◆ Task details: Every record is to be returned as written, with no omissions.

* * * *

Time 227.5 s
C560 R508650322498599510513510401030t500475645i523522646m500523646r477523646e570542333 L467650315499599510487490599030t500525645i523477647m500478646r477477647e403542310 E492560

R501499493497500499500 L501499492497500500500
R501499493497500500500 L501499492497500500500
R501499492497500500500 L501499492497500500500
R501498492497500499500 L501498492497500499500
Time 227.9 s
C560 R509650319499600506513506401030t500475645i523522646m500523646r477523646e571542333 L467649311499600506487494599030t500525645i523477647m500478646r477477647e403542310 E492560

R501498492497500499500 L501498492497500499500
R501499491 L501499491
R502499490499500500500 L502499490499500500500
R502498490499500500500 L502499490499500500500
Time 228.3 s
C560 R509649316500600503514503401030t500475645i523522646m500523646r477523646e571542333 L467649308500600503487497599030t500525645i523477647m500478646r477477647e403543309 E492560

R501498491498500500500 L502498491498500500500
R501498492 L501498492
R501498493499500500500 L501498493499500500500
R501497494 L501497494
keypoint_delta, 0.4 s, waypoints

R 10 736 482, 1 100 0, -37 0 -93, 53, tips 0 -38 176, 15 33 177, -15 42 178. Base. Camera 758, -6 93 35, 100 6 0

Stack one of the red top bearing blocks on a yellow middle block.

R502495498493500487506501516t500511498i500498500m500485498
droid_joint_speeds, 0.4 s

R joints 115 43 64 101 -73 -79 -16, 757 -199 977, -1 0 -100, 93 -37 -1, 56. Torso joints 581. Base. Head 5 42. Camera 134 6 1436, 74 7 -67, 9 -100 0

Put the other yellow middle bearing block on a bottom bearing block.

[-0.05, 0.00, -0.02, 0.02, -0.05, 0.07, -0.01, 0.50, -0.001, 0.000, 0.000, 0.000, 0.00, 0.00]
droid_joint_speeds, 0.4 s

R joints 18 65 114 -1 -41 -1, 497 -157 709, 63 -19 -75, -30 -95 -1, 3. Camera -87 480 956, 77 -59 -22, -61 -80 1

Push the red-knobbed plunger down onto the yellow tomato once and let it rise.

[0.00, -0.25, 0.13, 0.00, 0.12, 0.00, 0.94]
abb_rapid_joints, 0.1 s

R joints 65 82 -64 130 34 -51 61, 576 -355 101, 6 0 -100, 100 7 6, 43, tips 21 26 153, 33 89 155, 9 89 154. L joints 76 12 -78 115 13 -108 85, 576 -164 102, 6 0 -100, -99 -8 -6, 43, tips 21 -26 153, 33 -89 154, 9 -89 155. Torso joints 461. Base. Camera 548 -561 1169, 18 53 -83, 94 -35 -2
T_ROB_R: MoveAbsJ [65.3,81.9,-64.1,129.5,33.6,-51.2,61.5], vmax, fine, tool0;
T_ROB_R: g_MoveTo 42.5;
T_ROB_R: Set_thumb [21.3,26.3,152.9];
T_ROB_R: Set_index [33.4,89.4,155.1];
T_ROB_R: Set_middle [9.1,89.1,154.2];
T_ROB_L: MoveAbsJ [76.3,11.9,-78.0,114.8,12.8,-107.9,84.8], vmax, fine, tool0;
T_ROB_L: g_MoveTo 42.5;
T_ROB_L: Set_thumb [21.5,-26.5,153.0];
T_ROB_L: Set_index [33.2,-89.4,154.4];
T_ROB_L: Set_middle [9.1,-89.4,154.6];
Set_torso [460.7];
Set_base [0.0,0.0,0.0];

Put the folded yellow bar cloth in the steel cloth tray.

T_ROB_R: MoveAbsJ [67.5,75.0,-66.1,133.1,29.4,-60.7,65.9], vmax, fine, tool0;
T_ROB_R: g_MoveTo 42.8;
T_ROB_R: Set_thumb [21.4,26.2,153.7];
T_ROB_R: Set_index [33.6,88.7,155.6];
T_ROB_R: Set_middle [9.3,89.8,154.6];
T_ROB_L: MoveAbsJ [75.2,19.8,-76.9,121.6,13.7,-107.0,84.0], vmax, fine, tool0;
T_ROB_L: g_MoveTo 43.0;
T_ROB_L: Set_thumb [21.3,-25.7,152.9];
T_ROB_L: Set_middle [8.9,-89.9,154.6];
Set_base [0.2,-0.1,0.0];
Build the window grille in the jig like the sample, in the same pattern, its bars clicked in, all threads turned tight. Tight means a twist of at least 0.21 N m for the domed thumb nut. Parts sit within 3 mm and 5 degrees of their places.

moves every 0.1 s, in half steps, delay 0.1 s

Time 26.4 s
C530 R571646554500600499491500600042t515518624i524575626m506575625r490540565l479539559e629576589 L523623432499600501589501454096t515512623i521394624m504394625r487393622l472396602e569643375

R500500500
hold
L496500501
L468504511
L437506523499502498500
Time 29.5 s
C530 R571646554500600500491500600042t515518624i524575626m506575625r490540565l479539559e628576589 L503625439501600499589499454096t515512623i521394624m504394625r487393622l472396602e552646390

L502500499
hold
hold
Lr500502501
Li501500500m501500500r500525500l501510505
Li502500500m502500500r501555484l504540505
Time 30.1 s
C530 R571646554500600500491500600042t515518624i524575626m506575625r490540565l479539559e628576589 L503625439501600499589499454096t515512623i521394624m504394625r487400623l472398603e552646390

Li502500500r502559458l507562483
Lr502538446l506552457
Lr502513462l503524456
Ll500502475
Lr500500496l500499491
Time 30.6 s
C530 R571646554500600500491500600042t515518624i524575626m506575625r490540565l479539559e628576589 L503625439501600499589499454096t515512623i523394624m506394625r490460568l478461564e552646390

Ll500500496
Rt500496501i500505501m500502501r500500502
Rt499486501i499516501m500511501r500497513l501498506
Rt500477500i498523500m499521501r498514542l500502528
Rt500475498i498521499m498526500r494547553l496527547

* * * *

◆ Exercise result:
Time 227.5 s
C560 R508650322498599510513510401030t500475645i523522646m500523646r477523646e570542333 L467650315499599510487490599030t500525645i523477647m500478646r477477647e403542310 E492560

R501499493497500499500 L501499492497500500500
R501499493497500500500 L501499492497500500500
R501499492497500500500 L501499492497500500500
R501498492497500499500 L501498492497500499500
Time 227.9 s
C560 R509650319499600506513506401030t500475645i523522646m500523646r477523646e571542333 L467649311499600506487494599030t500525645i523477647m500478646r477477647e403542310 E492560

R501498492497500499500 L501498492497500499500
R501499491 L501499491
R502499490499500500500 L502499490499500500500
R502498490499500500500 L502499490499500500500
Time 228.3 s
C560 R509649316500600503514503401030t500475645i523522646m500523646r477523646e571542333 L467649308500600503487497599030t500525645i523477647m500478646r477477647e403543309 E492560

R501498491498500500500 L502498491498500500500
R501498492 L501498492
R501498493499500500500 L501498493499500500500
R501497494 L501497494
keypoint_delta, 0.4 s, waypoints

R 10 736 482, 1 100 0, -37 0 -93, 53, tips 0 -38 176, 15 33 177, -15 42 178. Base. Camera 758, -6 93 35, 100 6 0

Stack one of the red top bearing blocks on a yellow middle block.

R502495498493500487506501516t500511498i500498500m500485498
droid_joint_speeds, 0.4 s

R joints 115 43 64 101 -73 -79 -16, 757 -199 977, -1 0 -100, 93 -37 -1, 56. Torso joints 581. Base. Head 5 42. Camera 134 6 1436, 74 7 -67, 9 -100 0

Put the other yellow middle bearing block on a bottom bearing block.

[-0.05, 0.00, -0.02, 0.02, -0.05, 0.07, -0.01, 0.50, -0.001, 0.000, 0.000, 0.000, 0.00, 0.00]
droid_joint_speeds, 0.4 s

R joints 18 65 114 -1 -41 -1, 497 -157 709, 63 -19 -75, -30 -95 -1, 3. Camera -87 480 956, 77 -59 -22, -61 -80 1

Push the red-knobbed plunger down onto the yellow tomato once and let it rise.

[0.00, -0.25, 0.13, 0.00, 0.12, 0.00, 0.94]
abb_rapid_joints, 0.1 s

R joints 65 82 -64 130 34 -51 61, 576 -355 101, 6 0 -100, 100 7 6, 43, tips 21 26 153, 33 89 155, 9 89 154. L joints 76 12 -78 115 13 -108 85, 576 -164 102, 6 0 -100, -99 -8 -6, 43, tips 21 -26 153, 33 -89 154, 9 -89 155. Torso joints 461. Base. Camera 548 -561 1169, 18 53 -83, 94 -35 -2
T_ROB_R: MoveAbsJ [65.3,81.9,-64.1,129.5,33.6,-51.2,61.5], vmax, fine, tool0;
T_ROB_R: g_MoveTo 42.5;
T_ROB_R: Set_thumb [21.3,26.3,152.9];
T_ROB_R: Set_index [33.4,89.4,155.1];
T_ROB_R: Set_middle [9.1,89.1,154.2];
T_ROB_L: MoveAbsJ [76.3,11.9,-78.0,114.8,12.8,-107.9,84.8], vmax, fine, tool0;
T_ROB_L: g_MoveTo 42.5;
T_ROB_L: Set_thumb [21.5,-26.5,153.0];
T_ROB_L: Set_index [33.2,-89.4,154.4];
T_ROB_L: Set_middle [9.1,-89.4,154.6];
Set_torso [460.7];
Set_base [0.0,0.0,0.0];

Put the folded yellow bar cloth in the steel cloth tray.

T_ROB_R: MoveAbsJ [67.5,75.0,-66.1,133.1,29.4,-60.7,65.9], vmax, fine, tool0;
T_ROB_R: g_MoveTo 42.8;
T_ROB_R: Set_thumb [21.4,26.2,153.7];
T_ROB_R: Set_index [33.6,88.7,155.6];
T_ROB_R: Set_middle [9.3,89.8,154.6];
T_ROB_L: MoveAbsJ [75.2,19.8,-76.9,121.6,13.7,-107.0,84.0], vmax, fine, tool0;
T_ROB_L: g_MoveTo 43.0;
T_ROB_L: Set_thumb [21.3,-25.7,152.9];
T_ROB_L: Set_middle [8.9,-89.9,154.6];
Set_base [0.2,-0.1,0.0];
Build the window grille in the jig like the sample, in the same pattern, its bars clicked in, all threads turned tight. Tight means a twist of at least 0.21 N m for the domed thumb nut. Parts sit within 3 mm and 5 degrees of their places.

moves every 0.1 s, in half steps, delay 0.1 s

Time 26.4 s
C530 R571646554500600499491500600042t515518624i524575626m506575625r490540565l479539559e629576589 L523623432499600501589501454096t515512623i521394624m504394625r487393622l472396602e569643375

R500500500
hold
L496500501
L468504511
L437506523499502498500
Time 29.5 s
C530 R571646554500600500491500600042t515518624i524575626m506575625r490540565l479539559e628576589 L503625439501600499589499454096t515512623i521394624m504394625r487393622l472396602e552646390

L502500499
hold
hold
Lr500502501
Li501500500m501500500r500525500l501510505
Li502500500m502500500r501555484l504540505
Time 30.1 s
C530 R571646554500600500491500600042t515518624i524575626m506575625r490540565l479539559e628576589 L503625439501600499589499454096t515512623i521394624m504394625r487400623l472398603e552646390

Li502500500r502559458l507562483
Lr502538446l506552457
Lr502513462l503524456
Ll500502475
Lr500500496l500499491
Time 30.6 s
C530 R571646554500600500491500600042t515518624i524575626m506575625r490540565l479539559e628576589 L503625439501600499589499454096t515512623i523394624m506394625r490460568l478461564e552646390

Ll500500496
Rt500496501i500505501m500502501r500500502
Rt499486501i499516501m500511501r500497513l501498506
Rt500477500i498523500m499521501r498514542l500502528
Rt500475498i498521499m498526500r494547553l496527547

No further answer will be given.